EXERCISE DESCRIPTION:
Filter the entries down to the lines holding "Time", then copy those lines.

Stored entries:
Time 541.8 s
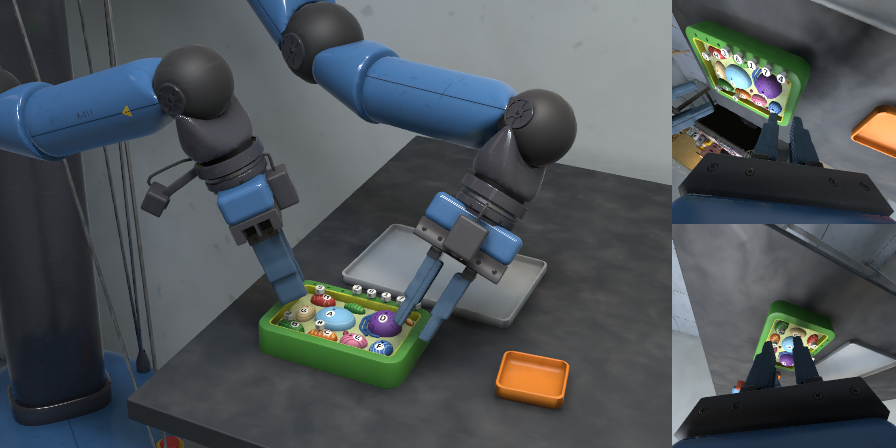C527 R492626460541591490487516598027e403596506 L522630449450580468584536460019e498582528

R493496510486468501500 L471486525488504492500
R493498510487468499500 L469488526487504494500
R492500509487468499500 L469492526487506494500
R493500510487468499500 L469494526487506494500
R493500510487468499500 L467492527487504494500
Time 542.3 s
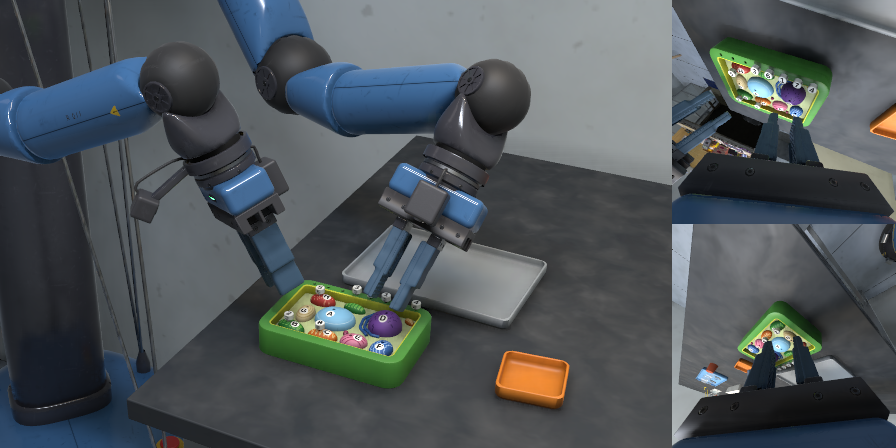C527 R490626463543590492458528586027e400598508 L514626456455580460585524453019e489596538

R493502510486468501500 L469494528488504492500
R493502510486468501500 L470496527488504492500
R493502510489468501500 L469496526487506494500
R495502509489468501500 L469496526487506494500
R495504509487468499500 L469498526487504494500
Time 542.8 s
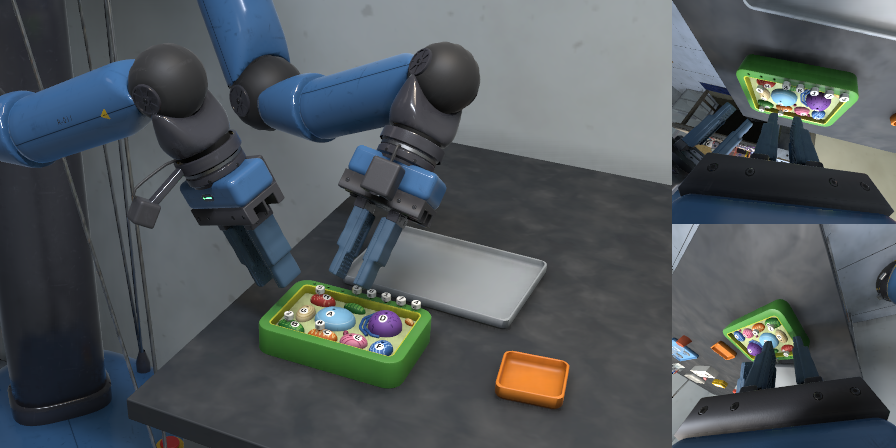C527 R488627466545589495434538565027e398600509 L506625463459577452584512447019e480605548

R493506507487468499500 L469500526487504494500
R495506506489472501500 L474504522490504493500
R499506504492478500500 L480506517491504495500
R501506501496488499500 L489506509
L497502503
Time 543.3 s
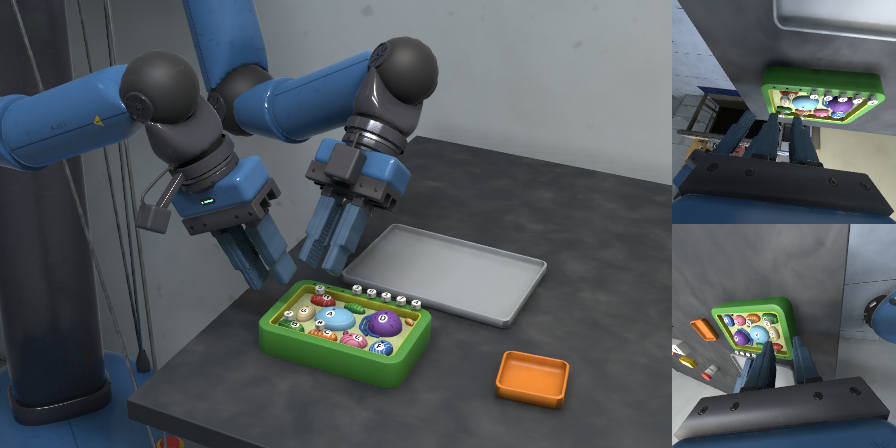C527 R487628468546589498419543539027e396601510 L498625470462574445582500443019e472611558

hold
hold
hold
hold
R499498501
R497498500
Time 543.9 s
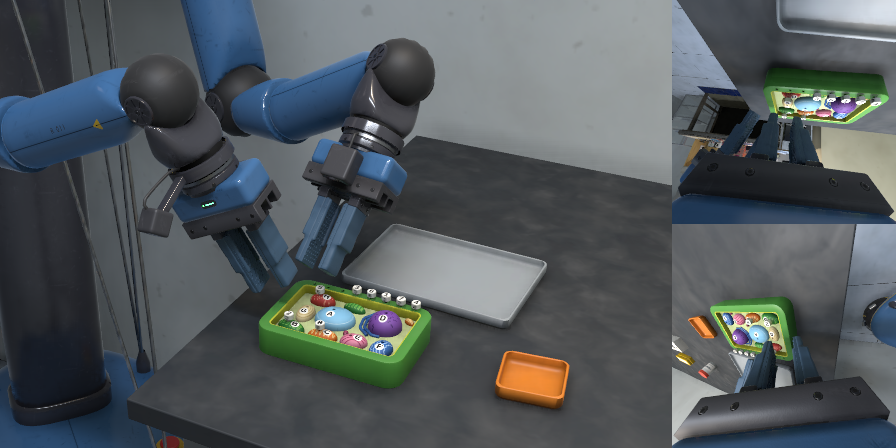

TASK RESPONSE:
Time 541.8 s
Time 542.3 s
Time 542.8 s
Time 543.3 s
Time 543.9 s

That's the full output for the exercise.